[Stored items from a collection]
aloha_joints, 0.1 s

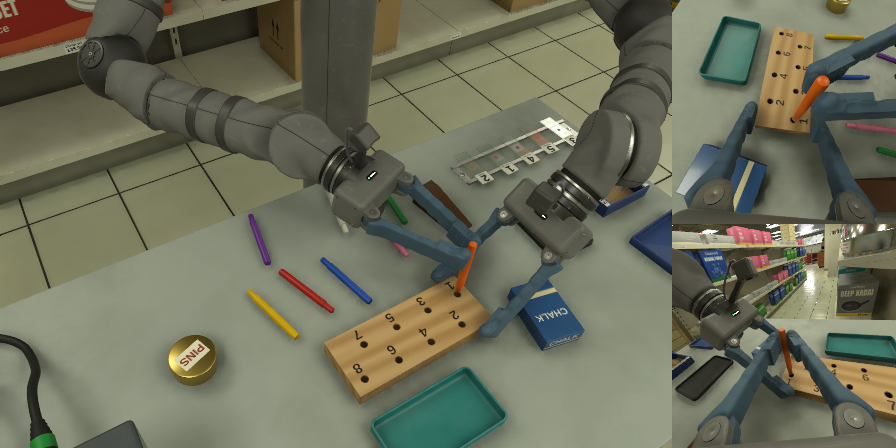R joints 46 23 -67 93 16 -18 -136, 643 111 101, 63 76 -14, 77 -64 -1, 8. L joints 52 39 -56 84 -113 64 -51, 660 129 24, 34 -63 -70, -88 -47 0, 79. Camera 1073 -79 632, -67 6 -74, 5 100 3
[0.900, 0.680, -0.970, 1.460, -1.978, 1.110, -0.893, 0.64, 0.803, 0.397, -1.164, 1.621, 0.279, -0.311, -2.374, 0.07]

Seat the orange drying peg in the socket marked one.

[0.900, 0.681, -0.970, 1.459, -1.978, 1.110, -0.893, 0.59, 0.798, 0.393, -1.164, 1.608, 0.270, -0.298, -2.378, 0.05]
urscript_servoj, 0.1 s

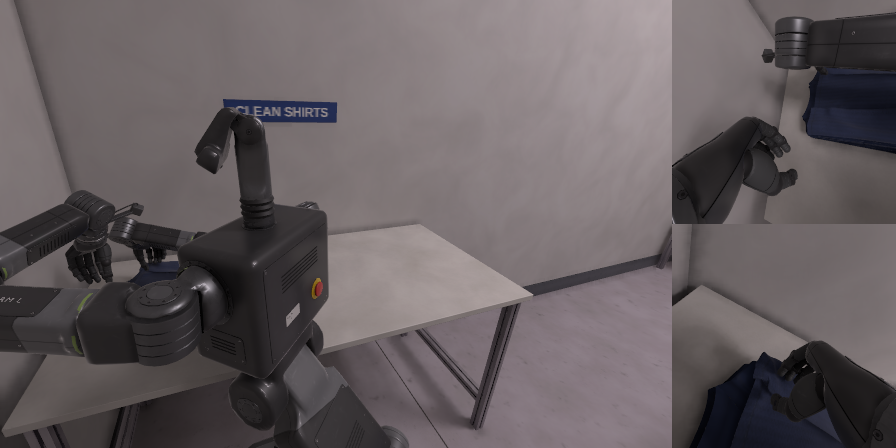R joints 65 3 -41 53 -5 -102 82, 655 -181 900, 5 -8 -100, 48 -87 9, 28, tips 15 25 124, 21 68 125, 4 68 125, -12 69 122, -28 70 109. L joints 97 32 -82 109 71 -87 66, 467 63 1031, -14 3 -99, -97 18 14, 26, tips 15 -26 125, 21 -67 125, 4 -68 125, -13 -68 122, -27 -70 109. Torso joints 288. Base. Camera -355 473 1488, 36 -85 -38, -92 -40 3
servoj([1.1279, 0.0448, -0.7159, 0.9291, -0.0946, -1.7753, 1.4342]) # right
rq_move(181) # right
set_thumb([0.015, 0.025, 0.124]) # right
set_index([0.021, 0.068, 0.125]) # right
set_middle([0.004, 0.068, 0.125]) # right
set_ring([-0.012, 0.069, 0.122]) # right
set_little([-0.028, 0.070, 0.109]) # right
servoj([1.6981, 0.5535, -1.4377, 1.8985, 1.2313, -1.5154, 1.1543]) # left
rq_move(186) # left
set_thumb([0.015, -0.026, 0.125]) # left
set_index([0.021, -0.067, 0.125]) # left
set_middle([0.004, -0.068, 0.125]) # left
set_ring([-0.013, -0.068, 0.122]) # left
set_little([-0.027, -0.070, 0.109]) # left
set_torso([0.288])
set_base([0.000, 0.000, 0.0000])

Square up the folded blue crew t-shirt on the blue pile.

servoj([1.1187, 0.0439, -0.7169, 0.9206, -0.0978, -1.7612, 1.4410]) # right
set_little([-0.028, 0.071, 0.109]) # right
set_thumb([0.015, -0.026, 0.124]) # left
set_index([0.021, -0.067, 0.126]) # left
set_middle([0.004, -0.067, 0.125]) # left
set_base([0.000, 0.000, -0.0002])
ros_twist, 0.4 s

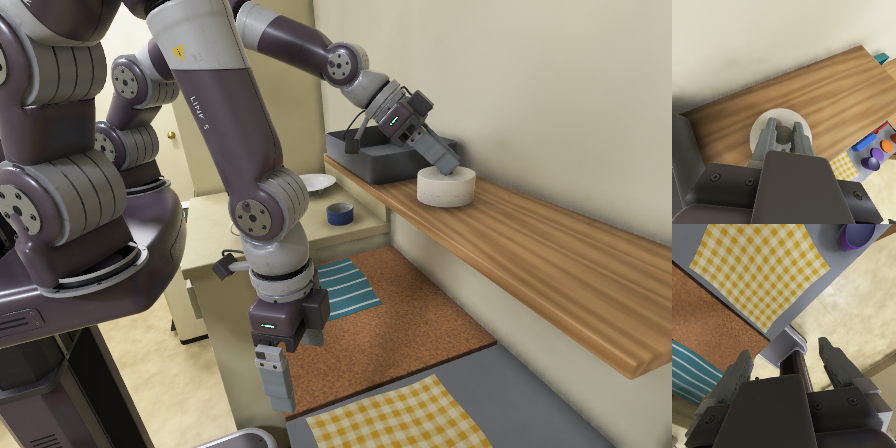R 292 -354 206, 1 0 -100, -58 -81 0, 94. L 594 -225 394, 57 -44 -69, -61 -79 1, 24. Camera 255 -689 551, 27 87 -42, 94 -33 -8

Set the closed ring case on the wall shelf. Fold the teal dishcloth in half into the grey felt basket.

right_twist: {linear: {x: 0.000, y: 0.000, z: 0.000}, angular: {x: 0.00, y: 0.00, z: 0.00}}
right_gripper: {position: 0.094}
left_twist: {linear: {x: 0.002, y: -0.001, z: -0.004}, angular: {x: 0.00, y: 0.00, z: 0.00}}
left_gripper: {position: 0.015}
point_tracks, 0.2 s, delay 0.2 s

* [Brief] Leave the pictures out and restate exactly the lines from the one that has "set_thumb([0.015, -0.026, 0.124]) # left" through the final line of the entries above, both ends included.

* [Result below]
set_thumb([0.015, -0.026, 0.124]) # left
set_index([0.021, -0.067, 0.126]) # left
set_middle([0.004, -0.067, 0.125]) # left
set_base([0.000, 0.000, -0.0002])
ros_twist, 0.4 s

R 292 -354 206, 1 0 -100, -58 -81 0, 94. L 594 -225 394, 57 -44 -69, -61 -79 1, 24. Camera 255 -689 551, 27 87 -42, 94 -33 -8

Set the closed ring case on the wall shelf. Fold the teal dishcloth in half into the grey felt basket.

right_twist: {linear: {x: 0.000, y: 0.000, z: 0.000}, angular: {x: 0.00, y: 0.00, z: 0.00}}
right_gripper: {position: 0.094}
left_twist: {linear: {x: 0.002, y: -0.001, z: -0.004}, angular: {x: 0.00, y: 0.00, z: 0.00}}
left_gripper: {position: 0.015}
point_tracks, 0.2 s, delay 0.2 s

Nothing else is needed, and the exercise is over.